Before the Internet, it was impossible for brands to understand what the customer’s journey to conversion entailed. We could not follow people around and observe what billboards they viewed, which people they talked to, or how they used the Yellow Pages to find service providers. In fact, if we had tried to accomplish that type of research, we would likely have been viewed as crazy and thrown in jail.
Now that the technology has made reams of data about our customers’ behaviors commonplace, brands are hyper-focused on analyzing customer journeys to understand how they can optimize their ad spend to increase the bottom line. They are collecting data on everything from call centers to email to social to offline sales.
These brands are spending tons and tons of time and money trying to track marketing attribution. While attribution still cannot incorporate all of this customer data, we are getting there. At least now you will only be viewed as kind of crazy for trying to take action on it. And although there is plenty of actionable information that comes from developing an attribution model that is right for you, it is important for you to look beyond basic marketing-attribution reporting to truly understand what your customer’s journey looks like.
Understanding the Customer Journey
Since we, as marketers, now receive an unbelievable amount of data, it can give us great insight into what the customer’s journey looks like. In the past, this was something that required a data scientist (or ten) to even try to accomplish — and that did not usually work out too well. However, now we have the ability to give a unified view of the customer and push that into the everyday workflows of marketers and analysts. This ability to democratize data allows users who do not have a statistics background to gain a better understanding of how customers interact with their brands.

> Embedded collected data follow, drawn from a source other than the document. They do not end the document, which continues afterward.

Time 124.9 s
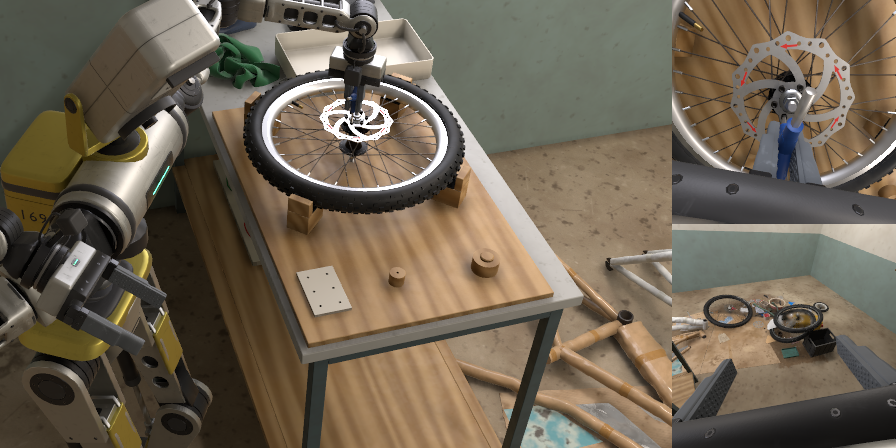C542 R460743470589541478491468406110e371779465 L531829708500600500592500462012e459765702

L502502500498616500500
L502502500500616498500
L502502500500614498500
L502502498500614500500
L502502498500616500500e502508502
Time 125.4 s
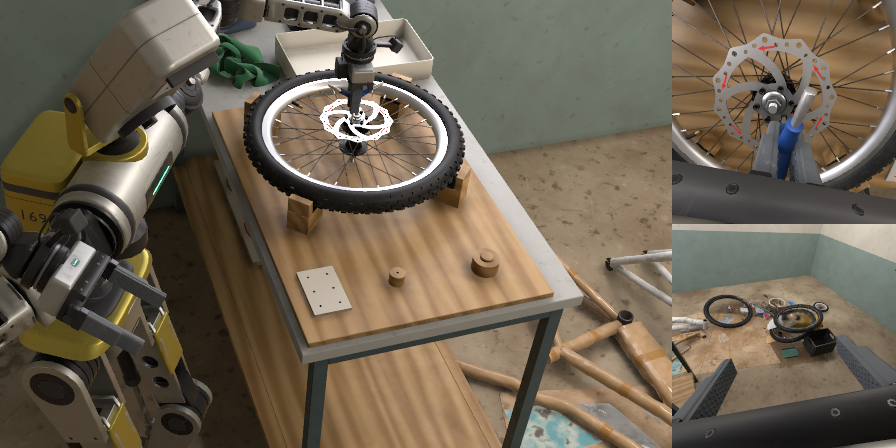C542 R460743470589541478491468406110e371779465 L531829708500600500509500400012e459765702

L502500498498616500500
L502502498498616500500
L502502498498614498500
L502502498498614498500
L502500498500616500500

It can also be important to have digital analysts who act as data storytellers. They play an important role in translating data about the customer journey in a way that is actionable for marketers. This role is so important because it helps people at every level of the organization to understand that there is more to using data than determining whether you have met key performance indicators (KPIs). Data can instead help us to understand how — and why — our customers are interacting with our brands in certain ways.
Go Beyond Reporting
Instead of seeing attribution-modeling results from a static report that might tell you to invest more in a specific display campaign, dig deeper to try to uncover the reasons why this display campaign might be more impactful. Overlay different audience segments to see if this holds true — or your higher-value customers versus your newer customers. Analyze deeper to see the different paths that a customer took to convert (or not convert). Understand the drivers and characteristics of these results to create brand new audience segments.
By using the advanced attribution features of Adobe Analytics, users can go beyond static reporting to start driving more customer-journey analyses. Attribution is a great tool to make your marketing more effective, but it is also only the beginning. Since higher sales and lower churn are things all brands hope for, it is high time that all brands start understanding what their customers’ journeys truly look like and what it is their customers truly value.